DonorWare’s five guiding principles on selecting technology are:

  1. Adapt to a high rate of change – change is expected, so choose technology that is extensible and open.
  2. Ubiquitous Deployment – whenever possible, choose common, everyday technology over custom technology. It is easier to maintain and support.
  3. Leverage a value chain – few companies are large enough to drive their own value chain, so choose a value chain that works to your advantage. For DonorWare, that value chain is the Open Source movement.
  4. Appropriate Pricing – choose technology that clients can afford to deploy.
  5. Preserve What Is Good – when choosing new technology, it is tempting to start from scratch, but you often “throw out the baby with the bath water”. Look for ways to preserve your existing investment.

These value statements ensure that DonorWare’s offerings meet the needs of its customers. It also prevents DonorWare from heading down technology “dead ends”, ensuring affordability, and so forth.

According to Mike Schroeder, CEO/CTO of DonorWare, “Our adoption of these value statements, combined with a bit of good fortune, have allowed us to continue meeting customer needs and avoid making expensive technology mistakes.”

He continues, “Because we serve charities and nonprofits we decided to leverage open source as a value chain. Before we went that direction, we evaluated products like Oracle. We could have easily created a solution using Oracle, but it would have been a solution none of our clients could afford to use.”
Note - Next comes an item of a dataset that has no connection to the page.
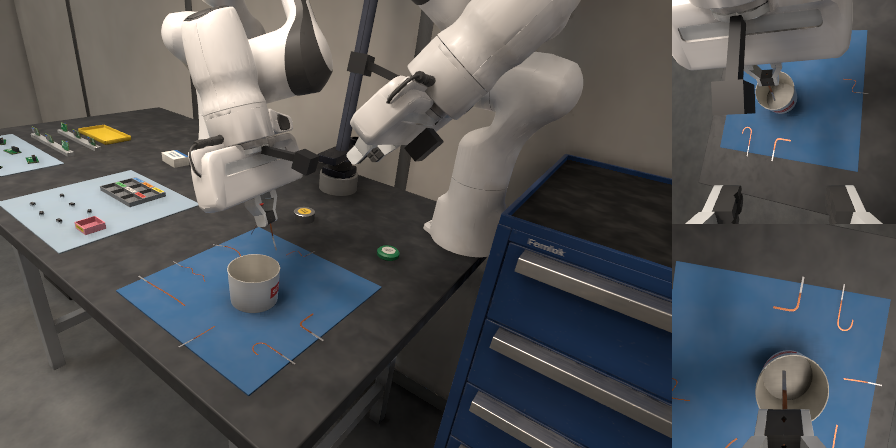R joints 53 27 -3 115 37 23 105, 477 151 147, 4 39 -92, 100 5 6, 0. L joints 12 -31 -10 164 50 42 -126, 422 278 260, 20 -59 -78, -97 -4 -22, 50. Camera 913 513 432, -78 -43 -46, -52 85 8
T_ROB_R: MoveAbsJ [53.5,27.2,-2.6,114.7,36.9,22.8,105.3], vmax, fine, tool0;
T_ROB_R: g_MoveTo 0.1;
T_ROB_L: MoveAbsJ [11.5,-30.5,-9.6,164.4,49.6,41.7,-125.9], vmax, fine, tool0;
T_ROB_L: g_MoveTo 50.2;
Pursuing open source solutions led DonorWare to replace it’s UNIFY database with MySQL. DonorWare selected MySQL based on its speed, support, user base, and rate of ongoing development. The same principles narrowed the field of CMS’s and Web Application Frameworks down to two; Axkit, and WebGUI.

WebGUI met DonorWare’s criteria of being extensible, usable out of the box, and compatible with open standards like SOAP. Extensibility allowed DonorWare to create it’s own SOAP wobject for WebGUI, allowing WebGUI to seamlessly connect to almost a million lines of existing business logic. Says Schroeder, “We could add onto WebGUI and extend it and make it fit with what we were already doing. We’re very comfortable with Perl.”

WebGUI handles all the mundane tasks for which Application Servers are usually enlisted, things like interface templating, session management, and security.

“We’ve noticed that close to 90% of the customization we do for clients is related to look and feel, not business logic”, says Schroeder. “So WebGUI’s template-based approach to interface creation allows us to re-use the same business logic for multiple clients, while allowing client’s to edit their own HTML templates with a minimal knowledge of our business logic.”

According to Schroeder, “We look to WebGUI for two things. One is to provide CMS for clients that wanted to maintain their websites inside a CMS, the other was an ability to extend the CMS to integrate with the other processing that we do. It fits very well in our architecture”

In terms of customization, PlainBlack has done a few enhancements for DonorWare. According to Schroeder, “They’ve been really good to deal with, in terms of getting the specs back and forth and reasonable pricing.”

WebGUI has proven to be an excellent solution for DonorWare, according to Schroeder, who notes “We had an incredibly good out-of-the-box experience with WebGUI. It meets our needs. Well.”